Von Reiner Schmidt
Steinhagen.
Zu den klassischen Liebesgeschichten des 19. Jahrhunderts gehört die Beziehung zwischen Clara (geborene Wieck) und Robert Schumann. Literatur und Film haben sich des Themas dankbar angenommen. Wie war das nun mit dieser Ehe? Warum der Selbstmordversuch von Robert? Warum besuchte Clara ihren Robert nicht während seiner zwei Jahre in der Nervenheilanstalt? War da eine Affäre mit Johannes Brahms?Die Frankfurter Regisseurin Birgitta Linde versetzt Sabine Fischmann und Thorsten Larbig als Clara und Robert Schumann mit einer Zeitreise in die Welt einer heutigen Therapiepraxis. Tauchen da eventuell neue Erkenntnisse auf? Amüsante Momente der Reibung sind programmiert. Clara und - weniger - Robert nutzen die blumige Sprache der Romantik, entnommen aus Briefen und Tagebüchern. Dazu im Widerspruch steht die lakonische Sachlichkeit der von Birgitta Linde selbst verkörperten Therapeutin mit den Auffassungen des 21. Jahrhunderts.
Die Motive der Schumanns sind keineswegs vorgestrig. Robert beansprucht für sich im traditionellen Rollenverständnis einen freien Rücken für seine kompositorische Arbeit und fühlt sich zum Beispiel durch Claras Klavierübungen gestört. Tipp der Therapeutin: stelle das Klavier stumm und lausche über Kopfhörer.
Die Sache ist scheußlich verfahren. Clara liebt ihren Robert noch immer, doch möchte sie über die Rolle als Mutter und Assistentin hinaus ihre Karriere als Pianistin fortsetzen und zum Broterwerb beitragen. Empfehlung der Therapeutin, sich beim Thema »Emanzipation« an Alice Schwarzer zu orientieren. Immerhin ist Clara eine bewunderte Künstlerin, die in ganz Europa bereits triumphale Erfolge sammelte - auch in der Verbreitung von Roberts Klavierwerken.
Als Ehemann war dieser sicherlich nicht despotisch, doch die Zeit, in der er lebte, kannte klare Verhältnisse, was die Beziehung von Ehepartnern anbetraf. Auch auf Claras Interpretationen und Kompositionen versuchte er, Einfluss zu nehmen. Ihm erschien die sich auf Virtuosität und Bravour beschränkende Art der romantischen Kompositionen zu unernst. Schumann schweigt unberechtigt und zieht sich in sich zurück. Pause.

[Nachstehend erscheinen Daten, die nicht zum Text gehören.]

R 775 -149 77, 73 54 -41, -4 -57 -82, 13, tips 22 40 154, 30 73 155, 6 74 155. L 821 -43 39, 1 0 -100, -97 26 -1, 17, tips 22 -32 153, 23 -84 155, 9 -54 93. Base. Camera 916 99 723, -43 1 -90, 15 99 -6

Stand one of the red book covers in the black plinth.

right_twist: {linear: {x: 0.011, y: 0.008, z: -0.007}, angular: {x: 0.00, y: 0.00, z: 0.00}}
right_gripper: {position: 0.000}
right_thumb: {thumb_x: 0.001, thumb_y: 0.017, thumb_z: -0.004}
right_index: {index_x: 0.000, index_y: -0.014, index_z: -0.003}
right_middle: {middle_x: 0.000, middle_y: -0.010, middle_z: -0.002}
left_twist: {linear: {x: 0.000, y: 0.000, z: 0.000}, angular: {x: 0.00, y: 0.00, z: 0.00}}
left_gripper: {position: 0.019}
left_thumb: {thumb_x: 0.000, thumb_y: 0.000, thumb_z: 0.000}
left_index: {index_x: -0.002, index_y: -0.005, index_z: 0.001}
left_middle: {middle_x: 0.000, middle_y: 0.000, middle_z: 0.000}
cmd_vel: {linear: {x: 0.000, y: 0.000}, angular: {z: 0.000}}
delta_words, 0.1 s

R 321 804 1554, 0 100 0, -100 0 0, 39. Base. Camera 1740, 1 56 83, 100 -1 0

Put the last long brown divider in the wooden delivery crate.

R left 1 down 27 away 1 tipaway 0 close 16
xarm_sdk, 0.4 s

Zweite Therapiestunde. Der junge Johannes Brahms ist auf der Bildfläche erschienen - allerdings nur in Text und Musik. Beider Schumanns Liebe zu ihm scheint auch ihr Miteinander zu beflügeln. Doch das Glück in der Ménage à trois (Dreiecksverhältnis) ist nur von kurzem Bestand. Eifersucht frisst an Schumann. Er zieht sich weiter in sich zurück und endet in der Nervenheilanstalt.
Eine bekannte Geschichte zwar, doch sie wird recht amüsant erzählt, passend verquickt mit großartigen Interpretationen vor allem Schumannscher und Brahmsscher Klavierstücke durch Sabine Fischmann und Thorsten Larbig. Sie spielen einzeln aber auch im Doppel. Ein fröhlicher Höhepunkt: Schumanns »Springbrunnen« vierhändig. Störend war, dass Klavierspiel und Sprache häufig parallel liefen. So konnte man beides nur beschränkt genießen. Trotz der Verstärkung über Lautsprecher waren längere Textpassagen schwer zu verstehen.
Birgitta Linde kämpfte tapfer gegen eine Erkältung und war so nur Stichwortgeberin in den beiden »Therapiestunden«. So blieb ein zwiespältiger Eindruck: Kenner der Biografien der Schumanns erfuhren nichts Neues, unbefangene Zuschauer erhielten ein unbefriedigendes Bild von diesem Paar: Clara, die frustrierte, an den Herd gebundene Hausfrau, und Robert ein frustrierter Grantler - dem nur noch der Weg in den Rhein blieb.
Doch kann ein solcher Abend immerhin dazu führen, dass man sich im Nachgang mit beider Biografien beschäftigt und vor allem mit der grandiosen Musik - die Robert und auch Clara hinterlassen haben. Diese Musik versöhnte mit mancher Schwäche der Dialoge, so dass das Publikum dankbar applaudierte.